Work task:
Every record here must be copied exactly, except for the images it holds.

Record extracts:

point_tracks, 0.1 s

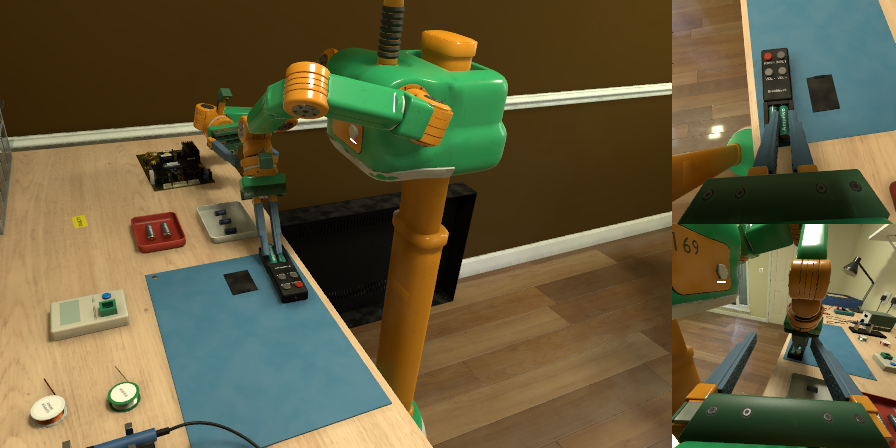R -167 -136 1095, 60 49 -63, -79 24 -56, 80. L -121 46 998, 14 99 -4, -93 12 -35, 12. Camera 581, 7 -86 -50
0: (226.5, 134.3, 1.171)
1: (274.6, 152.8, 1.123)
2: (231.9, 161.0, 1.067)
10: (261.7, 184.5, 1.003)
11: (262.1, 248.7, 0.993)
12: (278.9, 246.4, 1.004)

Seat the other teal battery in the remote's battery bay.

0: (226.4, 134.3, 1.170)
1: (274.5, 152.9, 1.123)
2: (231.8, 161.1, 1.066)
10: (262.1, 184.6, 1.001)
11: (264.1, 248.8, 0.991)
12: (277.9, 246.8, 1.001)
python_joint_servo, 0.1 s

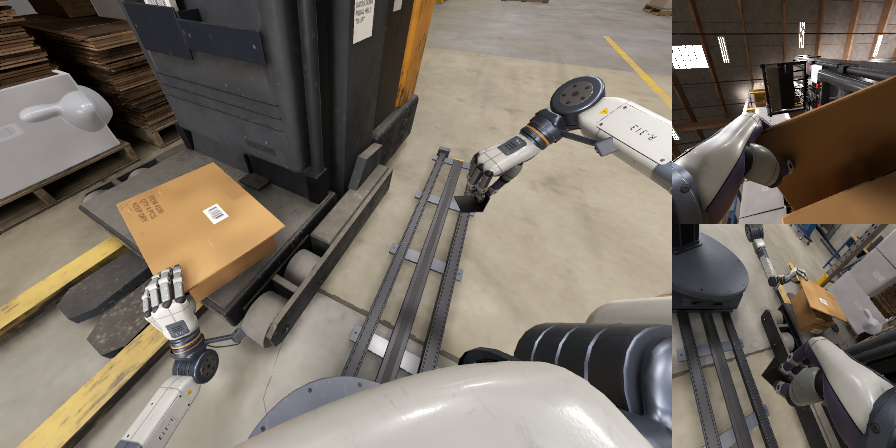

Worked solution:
point_tracks, 0.1 s

R -167 -136 1095, 60 49 -63, -79 24 -56, 80. L -121 46 998, 14 99 -4, -93 12 -35, 12. Camera 581, 7 -86 -50
0: (226.5, 134.3, 1.171)
1: (274.6, 152.8, 1.123)
2: (231.9, 161.0, 1.067)
10: (261.7, 184.5, 1.003)
11: (262.1, 248.7, 0.993)
12: (278.9, 246.4, 1.004)

Seat the other teal battery in the remote's battery bay.

0: (226.4, 134.3, 1.170)
1: (274.5, 152.9, 1.123)
2: (231.8, 161.1, 1.066)
10: (262.1, 184.6, 1.001)
11: (264.1, 248.8, 0.991)
12: (277.9, 246.8, 1.001)
python_joint_servo, 0.1 s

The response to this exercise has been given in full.